Offenbach on Byrnes, 'Disunited Nations: US Foreign Policy, Anti-Americanism, and the Rise of the New Right'

Sean T. Byrnes. Disunited Nations: US Foreign Policy, Anti-Americanism, and the Rise of the New Right. Baton Rouge: Louisiana State University Press, 2021. 278 pp. $45.00 (cloth), ISBN 978-0-8071-7528-6

Reviewed by Seth Offenbach (Bronx Community College, CUNY) Published on H-FedHist (August, 2022) Commissioned by Caryn E. Neumann (Miami University of Ohio Regionals)

Printable Version: https://www.h-net.org/reviews/showpdf.php?id=57485

Sean T. Byrnes’s Disunited Nations: US Foreign Policy, Anti-Americanism, and the Rise of the New Right offers historians of US foreign relations a new perspective on how the United States responded to the rise of both decolonization and the growing power of the global South in the United Nations from 1968 through the early 1980s. The book helps demonstrate that Third World hostility toward the United States influenced “US visions of world order” (p. 3).

The Cold War has long dominated the historiography of US international relations in the postwar era. But with the rise of books such as Odd A. Westad’s The Global Cold War (2007), historians have begun integrating the role of the global South into the Cold War historiography. Byrnes’s Disunited Nations continues that trend as he examines the ways the American government responded to the challenges created by the growing power of the global South. Though focused on the role of the United States in leading the United Nations (as opposed to Westad’s focus on the global South), Byrnes explores how some leading American policymakers handled the evolving postwar international order.

With the rise of decolonization in the 1960s, the United States slowly found itself on the receiving end of criticism from various nations—criticism which it was not used to receiving. Disunited Nations follows various ways in which the United States government worked to styme the criticism and avoid a takeover of the United Nations by the G-77 (the UN Group of 77 least developed nations founded in 1964). Overall, leading American officials felt wrongly targeted and used various means to try to shape UN policy in the face of organized resistance.

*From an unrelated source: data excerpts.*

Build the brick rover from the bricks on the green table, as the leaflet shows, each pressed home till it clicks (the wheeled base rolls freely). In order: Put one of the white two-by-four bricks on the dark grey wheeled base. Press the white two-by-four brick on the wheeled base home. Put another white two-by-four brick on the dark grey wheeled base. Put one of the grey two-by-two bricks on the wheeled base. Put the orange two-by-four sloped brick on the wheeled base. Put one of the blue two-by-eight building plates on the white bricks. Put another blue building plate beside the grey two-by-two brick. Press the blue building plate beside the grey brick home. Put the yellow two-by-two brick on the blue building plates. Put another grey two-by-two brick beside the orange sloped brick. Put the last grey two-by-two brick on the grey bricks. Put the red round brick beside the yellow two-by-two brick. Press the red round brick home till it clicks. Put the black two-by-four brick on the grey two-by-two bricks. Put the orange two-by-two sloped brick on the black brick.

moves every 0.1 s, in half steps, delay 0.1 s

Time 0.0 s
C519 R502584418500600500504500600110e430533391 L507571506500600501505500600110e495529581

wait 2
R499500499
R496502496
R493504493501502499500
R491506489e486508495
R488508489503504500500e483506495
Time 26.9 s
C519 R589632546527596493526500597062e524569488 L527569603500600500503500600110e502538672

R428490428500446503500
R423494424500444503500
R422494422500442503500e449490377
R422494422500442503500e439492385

To demonstrate how the United States responded to the UN, Byrnes uses a thematic approach. He focuses on leading figures: conservative commentator William F. Buckley, President Richard Nixon and his (and President Gerald Ford’s) secretary of state, Henry Kissinger; Ford’s UN ambassador, Daniel Patrick Moynihan; President Jimmy Carter’s UN ambassador, Andrew Young, and national security advisor, Zbigniew Brzezinski; and President Ronald Reagan and his UN ambassador, Jeane Kirkpatrick. All eight of these individuals (seven of whom are white and seven of whom are men) had strong opinions about how the United States should lead the world. They all believed that the United States was a beacon of freedom against Soviet communism. What happened when the G-77 challenged this view of a benevolent United States? That question is at the center of this book.

Disunited Nations begins with Buckley’s anger at the UN’s expulsion of Taipei and seating of Beijing in 1971. Buckley, who was among the leading figures in the so-called China Lobby, was revolted by this decision. He argued that this discredited the UN as an irrelevant organization which was too sympathetic toward communism, cementing a long-term disdain toward the UN from conservatives that continues to this day. Buckley’s brother, James, who was a senator from New York, agreed and “immediately introduced [failed] legislation the day following the China vote to cut $100 million of the $139 million earmarked for the United Nations in the foreign-aid bill” (p. 55). This strong support from the American conservative movement toward Taipei is covered by other historians in works such as Joyce Mao’s Asia First (2015). The background about groups such as the Committee of One Million are only briefly mentioned, but Byrnes notes that they tracked closely to the ideas espoused by Buckley.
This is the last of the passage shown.